En contacto con esta inconmensurable historia, y acrecentando el carácter orgánico y efímero propio del hogar de un ave, la casa que alberga al Arcobaleno, el Ojo de Piedra, fue edificada con materiales extraídos de lugares inimaginables, explicables sólo a través de la mente surrealista de su creador. En el vuelo alegre y constante que duró toda su vida, el Maestro Arriaga reunió fragmentos, historias y tiempos que entretejió para crear un mundo habitacional único en el que vivió gran parte de su vida. Su casa, antes que ser una edificación rígida es un mosaico de fragmentos sensibles y emociones estéticas cohesionadas por la presencia de su cálido espíritu.

Originada como su taller de pintura, la primera expansión de la casa fue por supuesto para convertirse en nido de amor. Primero una torre de formas caprichosas se erigió para crear un altillo en donde pintar. Como personaje de cuento, el arquitecto y artista habitaba el verdadero encantamiento: “desde la calle, la gente se acercaba a mirar la casa y ver qué era lo que yo hacía” así conoció a grandes amigos. Con el tiempo el nido de amor paulatinamente se convirtió en casa de familia, extendiéndose de manera orgánica, tal cual como creció todo a su alrededor: “tengo en mi mundo un jardín, que crece gota a gota como el amor”. Firmada surrealistamente en el año 1382, la cita está escrita tras una de las pinturas más simbólicas del pintor, en la que retrató al jardín de la casa de su madre, la Finca Saratoga y en la que aparece al norte, tal cual como en la realidad, la casa del Arcobaleno.

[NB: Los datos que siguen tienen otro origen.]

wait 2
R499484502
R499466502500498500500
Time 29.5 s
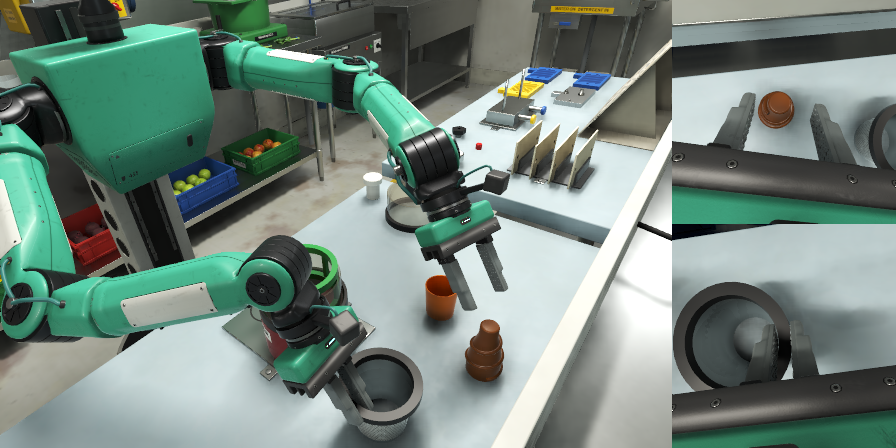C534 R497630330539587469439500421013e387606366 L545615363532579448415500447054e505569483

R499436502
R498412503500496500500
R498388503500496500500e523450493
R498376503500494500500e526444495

Para el año 2005, el pintor y arquitecto aspiraba a completar la última expansión de la casa: la habitación de su hija. Este espacio, hoy lobby del restaurante, no se terminó en vida del Maestro y nunca fue usado para este fin. Siete años después, la casa inhabitada se convirtió en el mismo objeto poético efímero que resulta ser un nido sin pájaros. Posteriormente para garantizar su durabilidad, la casa fue sometida a una exhaustiva y delicada restauración que tomó más de un año, y en la que intervinieron diversos artistas y restauradores.

Hoy, el Ojo de Piedra constituye un excepcional patrimonio artístico y es un referente histórico invaluable para la región. Originado en ese valor, en el 2012 el Arcobaleno abre sus puertas para compartir su magia con usted. Experiméntela con sus sentidos.